The problem, and the inversion

The classic PyTorch DataLoader puts parallelism in worker processes, each running a synchronous __getitem__. Against cloud Zarr that fights itself: no shared chunk cache (every worker re-reads the same chunk), no way to drive async obstore, and dask thread pools nested inside forked workers.

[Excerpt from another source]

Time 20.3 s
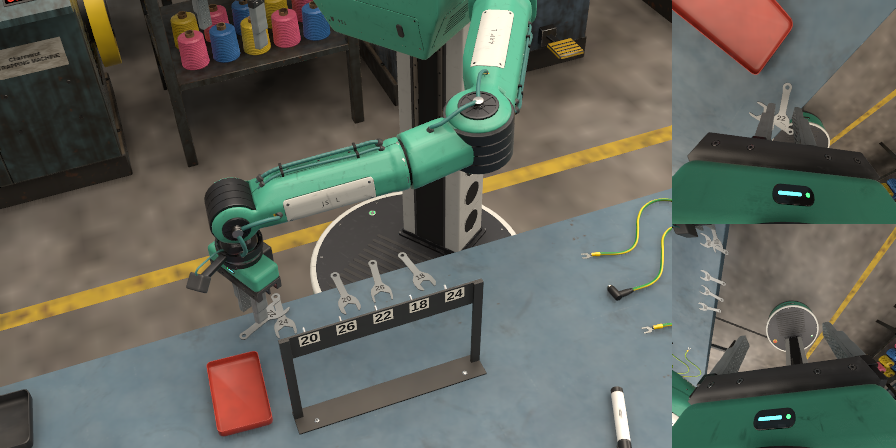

The usual escape — resharding to one-sample-per-file — is a second copy of the dataset that throws away the chunk locality the store already has.

insitubatch keeps the data in place and inverts the loader:

Classic DataLoader: parallelism lives in num_workers OS processes, each running a synchronous __getitem__. insitubatch: parallelism lives in one async event loop; batch assembly is the consumer.

That single move unlocks async obstore, a shared chunk cache, bounded memory, and prefetch overlap with the training step; torch runs num_workers=0. Architecture has the full frictions breakdown, the loader/prefetch diagrams, and the read-plan abstraction; DESIGN.md has the why.

Shape of the API

The core InSituDataset is a framework-neutral iterable of numpy Batch objects; torch / JAX / TF handoff is a thin optional DLPack adapter, re-exported from the package root (defined in insitubatch.frameworks) — importing insitubatch pulls in no framework.

from insitubatch import (
    InSituDataset,
    as_tf_dataset,
    as_torch,
    obstore_store,
    open_geometries,
    split_by_chunk,
    to_jax,
)
from torch.utils.data import DataLoader

# The engine reads a zarr Store; obstore_store builds one for file://, s3://, gs://.
# (fsspec_store for GCS Rapid/requester-pays; arraylake_store for Icechunk sessions.)
store = obstore_store("file:///data/era5.zarr")  # or "s3://bucket/era5.zarr"
geoms = open_geometries(store)           # {var: ArrayGeometry} from zarr metadata
manifest = split_by_chunk(geoms["t2m"], fractions=(0.8, 0.1, 0.1))

ds = InSituDataset(store, manifest, batch_size=32, block_chunks=16)

for epoch in range(n_epochs):
    ds.set_epoch(epoch)
    for batch in ds.train:               # numpy Batch: {var: np.ndarray} + sample_indices
        ...
    for batch in ds.val:                 # deterministic; shares the pool with train
        ...

# Framework handoff (DLPack, zero-copy on CPU for torch/JAX; TF copies once):
loader = DataLoader(as_torch(ds.train), batch_size=None, num_workers=0)  # torch
jbatch = to_jax(next(iter(ds.train)))                                    # JAX:   {var: jax.Array}
tfds = as_tf_dataset(ds.val)                                             # TF:    tf.data.Dataset

See examples/advection for working CNN forecast models using insituBatch implemented with Torch, Jax and Tensorflow with real ERA5 data.

A runnable, network-free version of this — paralleling the Earthmover dataloader-demo, with a spatial subregion pulled out by a batch_transform — lives in examples/wb2_dataloader.py:

uv run python -m examples.wb2_dataloader            # tiny synthetic data, no network
uv run python -m examples.wb2_dataloader \
    --url s3://bucket/era5.zarr --var 2m_temperature --subregion 48,48 --request-payer

Install (dev)

uv sync                  # core engine + dev tools
uv sync --extra torch    # torch handoff (frameworks.as_torch)
uv sync --extra jax      # JAX handoff (frameworks.to_jax)
uv sync --extra tf       # TF handoff (frameworks.as_tf_dataset)
uv sync --extra bench    # benchmark suite (xbatcher baseline + plotly)
uv sync --extra gpu      # CUDA box only: cupy + kvikio zero-copy path

Status

Alpha — validated on real cloud IO. Built: planner + chunk-aligned splits, async obstore reads, the decoupled fetch Scheduler + ChunkPool (assembly buffer and cache — byte budget + pin/LRU, heap or mmap-on-NVMe, with cross-run persistence via persist=True), approximate (shuffle-block) shuffle, chunk/batch transforms (incl. a fitted StandardScaler), prefetch, and the torch / JAX / TF surfaces. Not yet built: Regrid + the GPU/device transform stage, and multi-timestep windows that cross chunk boundaries.

DESIGN.md is the single source of truth for status, the roadmap, and the scope limits.